Em uma publicação do Instagram, a Federação dos Servidores Públicos do Mato Grosso do Sul (Feserp/MS) confirmou que protocolou requerimento na Secretaria de Estado de Administração (SAD), solicitando que o governo estadual suspenda, de forma preventiva, todos os descontos de consignados relacionados ao Banco Master. A entidade afirma que, com o banco em liquidação, não há segurança jurídica para que o salário do servidor continue sendo usado como canal automático de cobrança.

A Feserp reforça que a medida não perdoa dívidas, mas protege a remuneração dos trabalhadores e a estabilidade financeira dos regimes próprios de previdência do Estado, que também podem enfrentar impactos diante da situação da instituição bancária.

No âmbito municipal, o movimento também avançou e representantes da categoria confirmam que um requerimento será protocolado na Prefeitura de Campo Grande na próxima semana, pedindo a suspensão dos descontos em folha relacionados ao Banco Master. 

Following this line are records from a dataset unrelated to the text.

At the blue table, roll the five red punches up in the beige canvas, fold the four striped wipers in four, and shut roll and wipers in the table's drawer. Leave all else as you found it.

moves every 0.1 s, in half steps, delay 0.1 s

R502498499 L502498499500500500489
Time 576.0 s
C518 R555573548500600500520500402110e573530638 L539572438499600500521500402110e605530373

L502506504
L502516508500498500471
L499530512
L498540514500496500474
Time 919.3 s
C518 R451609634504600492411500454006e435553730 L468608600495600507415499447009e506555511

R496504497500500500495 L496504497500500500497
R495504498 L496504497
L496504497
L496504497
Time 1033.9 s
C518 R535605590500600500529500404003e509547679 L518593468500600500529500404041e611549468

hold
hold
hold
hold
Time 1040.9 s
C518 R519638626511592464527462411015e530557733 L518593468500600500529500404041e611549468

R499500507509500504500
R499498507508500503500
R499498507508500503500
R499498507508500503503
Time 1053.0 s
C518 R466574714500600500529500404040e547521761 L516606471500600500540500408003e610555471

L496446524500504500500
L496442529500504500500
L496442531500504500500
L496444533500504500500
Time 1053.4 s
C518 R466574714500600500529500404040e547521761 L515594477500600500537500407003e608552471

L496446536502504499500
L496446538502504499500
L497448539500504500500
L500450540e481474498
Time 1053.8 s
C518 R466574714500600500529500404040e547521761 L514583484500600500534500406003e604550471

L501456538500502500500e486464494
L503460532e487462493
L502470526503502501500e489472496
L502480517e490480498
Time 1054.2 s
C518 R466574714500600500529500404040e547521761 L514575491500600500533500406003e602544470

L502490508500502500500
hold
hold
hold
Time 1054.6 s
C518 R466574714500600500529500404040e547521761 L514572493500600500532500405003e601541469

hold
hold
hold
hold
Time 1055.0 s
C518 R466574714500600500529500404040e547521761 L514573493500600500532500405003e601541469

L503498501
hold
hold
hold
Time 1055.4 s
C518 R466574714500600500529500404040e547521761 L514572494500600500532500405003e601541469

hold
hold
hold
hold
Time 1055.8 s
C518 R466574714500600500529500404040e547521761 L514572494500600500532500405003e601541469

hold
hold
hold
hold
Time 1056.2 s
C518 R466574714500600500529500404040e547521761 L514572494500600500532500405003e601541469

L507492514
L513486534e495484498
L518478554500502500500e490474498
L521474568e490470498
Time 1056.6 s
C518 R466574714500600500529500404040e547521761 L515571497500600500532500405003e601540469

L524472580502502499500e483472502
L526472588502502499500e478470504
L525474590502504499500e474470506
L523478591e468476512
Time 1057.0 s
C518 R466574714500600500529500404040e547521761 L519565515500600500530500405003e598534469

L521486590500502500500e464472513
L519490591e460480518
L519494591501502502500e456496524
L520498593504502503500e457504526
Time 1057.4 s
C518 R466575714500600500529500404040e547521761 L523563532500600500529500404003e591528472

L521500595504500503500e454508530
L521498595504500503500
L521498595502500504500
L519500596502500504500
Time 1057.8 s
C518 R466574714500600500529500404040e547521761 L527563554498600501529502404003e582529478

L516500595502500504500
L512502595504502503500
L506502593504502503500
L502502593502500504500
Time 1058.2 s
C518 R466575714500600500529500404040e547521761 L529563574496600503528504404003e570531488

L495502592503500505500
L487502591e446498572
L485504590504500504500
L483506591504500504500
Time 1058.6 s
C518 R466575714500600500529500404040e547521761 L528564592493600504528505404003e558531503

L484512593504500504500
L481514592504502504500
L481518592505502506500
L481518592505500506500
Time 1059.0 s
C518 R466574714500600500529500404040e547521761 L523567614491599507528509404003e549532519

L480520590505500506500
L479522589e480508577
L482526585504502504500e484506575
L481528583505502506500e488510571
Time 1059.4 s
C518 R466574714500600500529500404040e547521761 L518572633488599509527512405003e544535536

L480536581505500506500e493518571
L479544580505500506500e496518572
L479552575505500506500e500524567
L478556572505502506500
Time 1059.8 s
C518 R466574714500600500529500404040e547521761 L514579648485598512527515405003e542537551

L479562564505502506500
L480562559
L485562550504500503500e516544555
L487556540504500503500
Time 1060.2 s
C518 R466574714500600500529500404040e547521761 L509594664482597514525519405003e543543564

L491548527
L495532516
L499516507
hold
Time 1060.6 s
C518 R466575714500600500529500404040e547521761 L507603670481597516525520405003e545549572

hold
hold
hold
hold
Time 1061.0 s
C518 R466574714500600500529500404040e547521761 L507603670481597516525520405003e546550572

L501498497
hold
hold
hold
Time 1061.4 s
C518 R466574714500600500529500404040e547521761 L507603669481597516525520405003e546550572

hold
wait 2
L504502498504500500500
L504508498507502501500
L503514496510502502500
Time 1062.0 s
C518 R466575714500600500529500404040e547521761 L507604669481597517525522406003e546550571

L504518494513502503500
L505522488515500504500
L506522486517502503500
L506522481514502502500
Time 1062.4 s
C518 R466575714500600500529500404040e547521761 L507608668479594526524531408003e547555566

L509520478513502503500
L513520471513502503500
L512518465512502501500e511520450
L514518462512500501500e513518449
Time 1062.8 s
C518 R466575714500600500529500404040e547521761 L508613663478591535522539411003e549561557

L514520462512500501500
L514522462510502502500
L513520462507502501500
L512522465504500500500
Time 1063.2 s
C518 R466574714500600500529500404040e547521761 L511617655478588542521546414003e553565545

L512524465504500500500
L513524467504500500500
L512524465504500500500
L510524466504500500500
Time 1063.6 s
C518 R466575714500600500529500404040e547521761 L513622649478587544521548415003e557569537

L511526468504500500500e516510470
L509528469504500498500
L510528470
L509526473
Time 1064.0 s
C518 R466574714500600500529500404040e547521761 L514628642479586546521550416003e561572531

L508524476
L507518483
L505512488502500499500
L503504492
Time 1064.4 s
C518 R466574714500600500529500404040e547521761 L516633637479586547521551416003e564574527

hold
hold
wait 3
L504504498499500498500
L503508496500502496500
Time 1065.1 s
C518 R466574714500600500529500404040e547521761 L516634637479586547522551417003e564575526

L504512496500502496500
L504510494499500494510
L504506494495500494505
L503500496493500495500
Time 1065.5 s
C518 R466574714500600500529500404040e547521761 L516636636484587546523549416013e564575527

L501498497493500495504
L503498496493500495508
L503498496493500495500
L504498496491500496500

A medida atende à demanda de servidores que relatam problemas com o chamado "credcesta", que nada mais é que um cartão de crédito com juros mensais de pelo menos 4,5% ao mês, o Município reajustou no ano passado a margem de empréstimos consignados em 15%.

Com isso, houve uma enxurrada de agentes financeiros oferecendo empréstimos a servidores negativados. Os juros e o status de cartão de crédito eram omitidos. A venda era de um empréstimo consignado, embora o dinheiro vivo que os servidores sacavam nada mais fosse que o limite do próprio cartão.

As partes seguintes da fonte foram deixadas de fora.